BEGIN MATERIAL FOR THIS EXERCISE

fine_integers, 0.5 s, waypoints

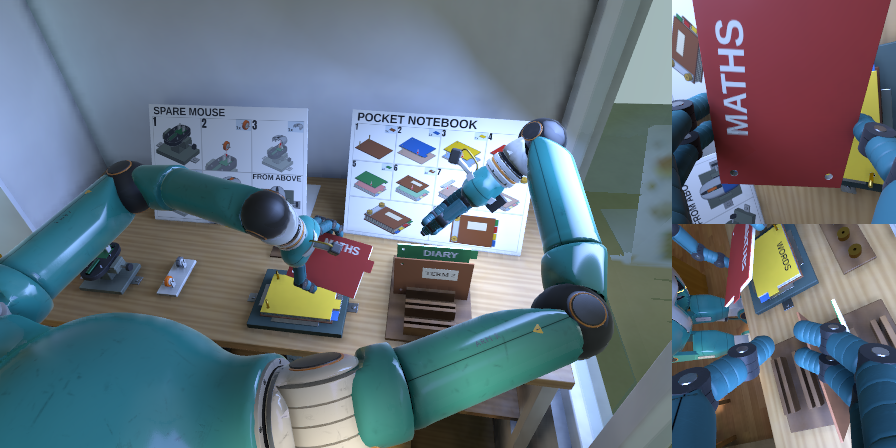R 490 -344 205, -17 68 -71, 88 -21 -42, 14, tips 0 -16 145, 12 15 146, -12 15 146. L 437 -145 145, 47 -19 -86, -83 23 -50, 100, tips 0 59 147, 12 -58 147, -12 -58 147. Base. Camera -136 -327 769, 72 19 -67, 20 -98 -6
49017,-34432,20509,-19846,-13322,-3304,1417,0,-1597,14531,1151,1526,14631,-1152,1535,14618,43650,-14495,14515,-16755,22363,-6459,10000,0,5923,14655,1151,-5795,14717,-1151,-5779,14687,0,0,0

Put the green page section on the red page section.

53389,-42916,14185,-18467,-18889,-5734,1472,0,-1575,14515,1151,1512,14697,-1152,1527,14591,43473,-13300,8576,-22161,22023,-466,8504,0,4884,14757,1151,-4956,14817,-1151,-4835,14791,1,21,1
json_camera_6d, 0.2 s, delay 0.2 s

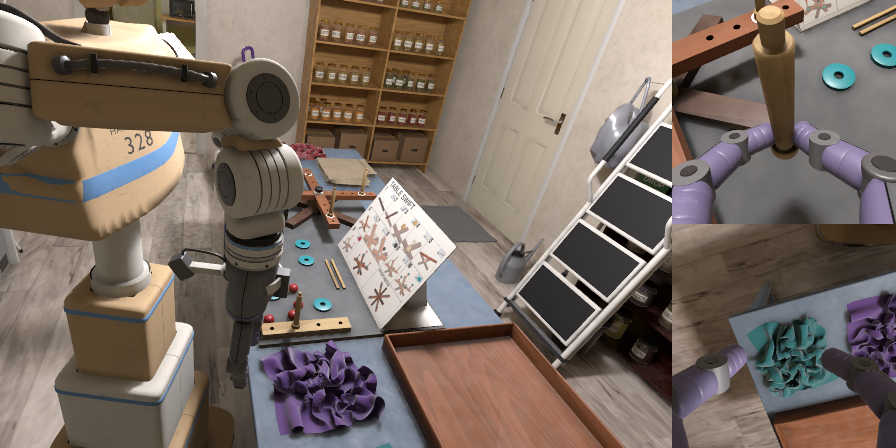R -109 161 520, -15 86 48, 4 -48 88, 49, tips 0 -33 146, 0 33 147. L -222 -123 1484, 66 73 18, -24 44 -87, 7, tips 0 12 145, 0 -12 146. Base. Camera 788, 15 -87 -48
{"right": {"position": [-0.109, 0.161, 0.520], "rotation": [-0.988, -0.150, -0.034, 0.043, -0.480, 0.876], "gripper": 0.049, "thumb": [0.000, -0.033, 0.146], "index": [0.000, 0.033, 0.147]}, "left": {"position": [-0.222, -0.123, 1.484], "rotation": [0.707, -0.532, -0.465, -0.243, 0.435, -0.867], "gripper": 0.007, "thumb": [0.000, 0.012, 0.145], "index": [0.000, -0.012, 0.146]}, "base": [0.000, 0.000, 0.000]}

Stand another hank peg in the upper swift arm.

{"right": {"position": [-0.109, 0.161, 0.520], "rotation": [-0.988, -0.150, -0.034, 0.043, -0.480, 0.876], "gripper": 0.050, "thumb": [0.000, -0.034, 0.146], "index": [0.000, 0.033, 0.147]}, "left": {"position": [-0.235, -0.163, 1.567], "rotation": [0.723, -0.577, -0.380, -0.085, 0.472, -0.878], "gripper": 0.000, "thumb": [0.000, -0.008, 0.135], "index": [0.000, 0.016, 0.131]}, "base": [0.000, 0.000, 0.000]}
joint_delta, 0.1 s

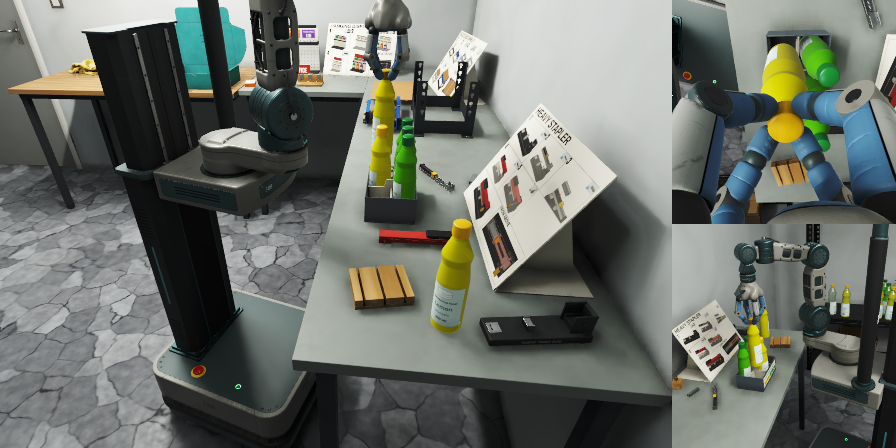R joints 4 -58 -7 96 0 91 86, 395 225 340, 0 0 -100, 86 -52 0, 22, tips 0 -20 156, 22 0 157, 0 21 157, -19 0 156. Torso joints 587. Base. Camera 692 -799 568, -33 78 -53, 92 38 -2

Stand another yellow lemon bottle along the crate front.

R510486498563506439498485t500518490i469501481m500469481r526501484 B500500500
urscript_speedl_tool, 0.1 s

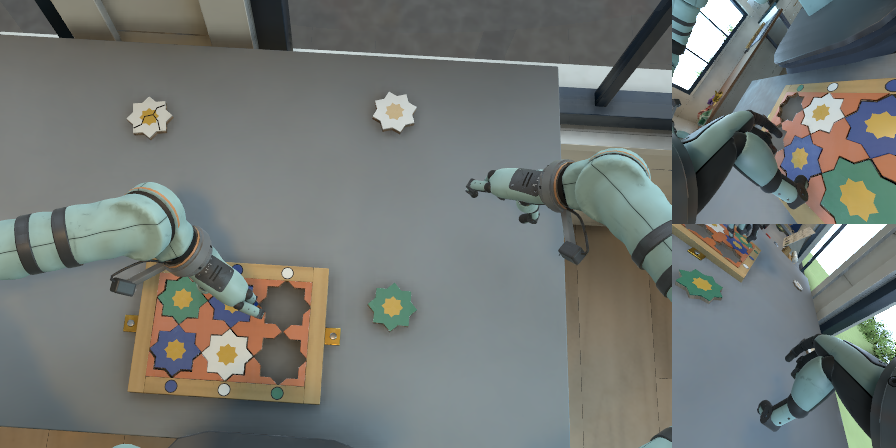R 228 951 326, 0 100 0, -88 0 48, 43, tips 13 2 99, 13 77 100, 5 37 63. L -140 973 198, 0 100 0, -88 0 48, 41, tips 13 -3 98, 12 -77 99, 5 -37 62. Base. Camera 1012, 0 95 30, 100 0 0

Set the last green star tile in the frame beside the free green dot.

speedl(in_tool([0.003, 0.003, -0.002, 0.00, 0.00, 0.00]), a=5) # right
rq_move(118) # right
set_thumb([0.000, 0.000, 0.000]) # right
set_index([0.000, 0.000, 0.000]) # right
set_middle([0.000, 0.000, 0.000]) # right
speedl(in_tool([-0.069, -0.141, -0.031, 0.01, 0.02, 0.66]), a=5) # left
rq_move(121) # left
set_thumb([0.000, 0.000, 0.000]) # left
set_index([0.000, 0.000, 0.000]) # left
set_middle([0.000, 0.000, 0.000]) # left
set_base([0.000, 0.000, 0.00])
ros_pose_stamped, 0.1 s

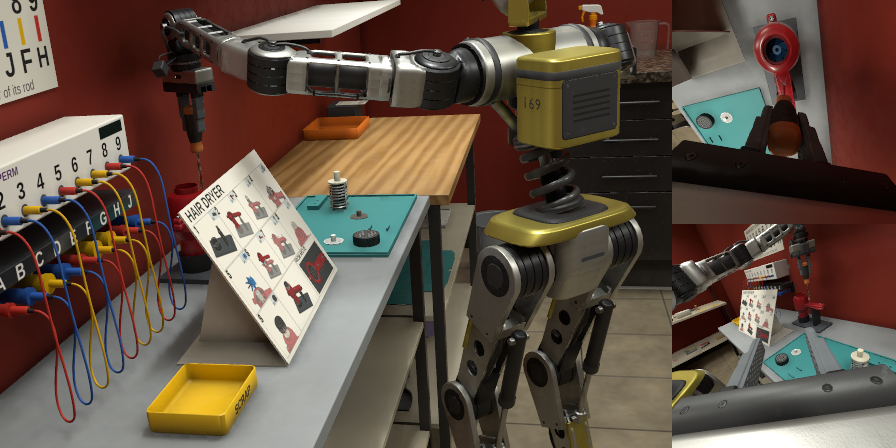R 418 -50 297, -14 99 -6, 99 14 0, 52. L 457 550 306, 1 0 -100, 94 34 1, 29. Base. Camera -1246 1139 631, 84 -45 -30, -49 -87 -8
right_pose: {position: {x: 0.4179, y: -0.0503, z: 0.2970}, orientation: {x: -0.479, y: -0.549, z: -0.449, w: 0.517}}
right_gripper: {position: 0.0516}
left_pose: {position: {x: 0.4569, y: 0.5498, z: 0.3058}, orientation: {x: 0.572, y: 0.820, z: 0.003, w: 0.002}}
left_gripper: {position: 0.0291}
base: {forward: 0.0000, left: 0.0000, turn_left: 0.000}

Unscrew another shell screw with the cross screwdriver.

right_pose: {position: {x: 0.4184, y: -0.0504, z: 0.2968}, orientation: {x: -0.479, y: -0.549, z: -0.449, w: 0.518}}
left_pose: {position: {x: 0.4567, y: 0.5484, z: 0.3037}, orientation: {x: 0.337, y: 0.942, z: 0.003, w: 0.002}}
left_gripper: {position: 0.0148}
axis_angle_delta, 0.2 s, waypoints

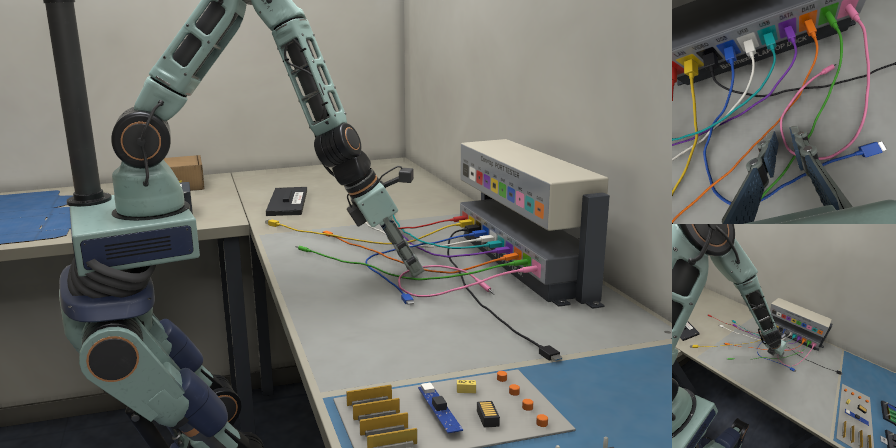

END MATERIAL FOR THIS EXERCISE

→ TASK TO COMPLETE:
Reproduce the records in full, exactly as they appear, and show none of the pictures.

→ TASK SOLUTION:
fine_integers, 0.5 s, waypoints

R 490 -344 205, -17 68 -71, 88 -21 -42, 14, tips 0 -16 145, 12 15 146, -12 15 146. L 437 -145 145, 47 -19 -86, -83 23 -50, 100, tips 0 59 147, 12 -58 147, -12 -58 147. Base. Camera -136 -327 769, 72 19 -67, 20 -98 -6
49017,-34432,20509,-19846,-13322,-3304,1417,0,-1597,14531,1151,1526,14631,-1152,1535,14618,43650,-14495,14515,-16755,22363,-6459,10000,0,5923,14655,1151,-5795,14717,-1151,-5779,14687,0,0,0

Put the green page section on the red page section.

53389,-42916,14185,-18467,-18889,-5734,1472,0,-1575,14515,1151,1512,14697,-1152,1527,14591,43473,-13300,8576,-22161,22023,-466,8504,0,4884,14757,1151,-4956,14817,-1151,-4835,14791,1,21,1
json_camera_6d, 0.2 s, delay 0.2 s

R -109 161 520, -15 86 48, 4 -48 88, 49, tips 0 -33 146, 0 33 147. L -222 -123 1484, 66 73 18, -24 44 -87, 7, tips 0 12 145, 0 -12 146. Base. Camera 788, 15 -87 -48
{"right": {"position": [-0.109, 0.161, 0.520], "rotation": [-0.988, -0.150, -0.034, 0.043, -0.480, 0.876], "gripper": 0.049, "thumb": [0.000, -0.033, 0.146], "index": [0.000, 0.033, 0.147]}, "left": {"position": [-0.222, -0.123, 1.484], "rotation": [0.707, -0.532, -0.465, -0.243, 0.435, -0.867], "gripper": 0.007, "thumb": [0.000, 0.012, 0.145], "index": [0.000, -0.012, 0.146]}, "base": [0.000, 0.000, 0.000]}

Stand another hank peg in the upper swift arm.

{"right": {"position": [-0.109, 0.161, 0.520], "rotation": [-0.988, -0.150, -0.034, 0.043, -0.480, 0.876], "gripper": 0.050, "thumb": [0.000, -0.034, 0.146], "index": [0.000, 0.033, 0.147]}, "left": {"position": [-0.235, -0.163, 1.567], "rotation": [0.723, -0.577, -0.380, -0.085, 0.472, -0.878], "gripper": 0.000, "thumb": [0.000, -0.008, 0.135], "index": [0.000, 0.016, 0.131]}, "base": [0.000, 0.000, 0.000]}
joint_delta, 0.1 s

R joints 4 -58 -7 96 0 91 86, 395 225 340, 0 0 -100, 86 -52 0, 22, tips 0 -20 156, 22 0 157, 0 21 157, -19 0 156. Torso joints 587. Base. Camera 692 -799 568, -33 78 -53, 92 38 -2

Stand another yellow lemon bottle along the crate front.

R510486498563506439498485t500518490i469501481m500469481r526501484 B500500500
urscript_speedl_tool, 0.1 s

R 228 951 326, 0 100 0, -88 0 48, 43, tips 13 2 99, 13 77 100, 5 37 63. L -140 973 198, 0 100 0, -88 0 48, 41, tips 13 -3 98, 12 -77 99, 5 -37 62. Base. Camera 1012, 0 95 30, 100 0 0

Set the last green star tile in the frame beside the free green dot.

speedl(in_tool([0.003, 0.003, -0.002, 0.00, 0.00, 0.00]), a=5) # right
rq_move(118) # right
set_thumb([0.000, 0.000, 0.000]) # right
set_index([0.000, 0.000, 0.000]) # right
set_middle([0.000, 0.000, 0.000]) # right
speedl(in_tool([-0.069, -0.141, -0.031, 0.01, 0.02, 0.66]), a=5) # left
rq_move(121) # left
set_thumb([0.000, 0.000, 0.000]) # left
set_index([0.000, 0.000, 0.000]) # left
set_middle([0.000, 0.000, 0.000]) # left
set_base([0.000, 0.000, 0.00])
ros_pose_stamped, 0.1 s

R 418 -50 297, -14 99 -6, 99 14 0, 52. L 457 550 306, 1 0 -100, 94 34 1, 29. Base. Camera -1246 1139 631, 84 -45 -30, -49 -87 -8
right_pose: {position: {x: 0.4179, y: -0.0503, z: 0.2970}, orientation: {x: -0.479, y: -0.549, z: -0.449, w: 0.517}}
right_gripper: {position: 0.0516}
left_pose: {position: {x: 0.4569, y: 0.5498, z: 0.3058}, orientation: {x: 0.572, y: 0.820, z: 0.003, w: 0.002}}
left_gripper: {position: 0.0291}
base: {forward: 0.0000, left: 0.0000, turn_left: 0.000}

Unscrew another shell screw with the cross screwdriver.

right_pose: {position: {x: 0.4184, y: -0.0504, z: 0.2968}, orientation: {x: -0.479, y: -0.549, z: -0.449, w: 0.518}}
left_pose: {position: {x: 0.4567, y: 0.5484, z: 0.3037}, orientation: {x: 0.337, y: 0.942, z: 0.003, w: 0.002}}
left_gripper: {position: 0.0148}
axis_angle_delta, 0.2 s, waypoints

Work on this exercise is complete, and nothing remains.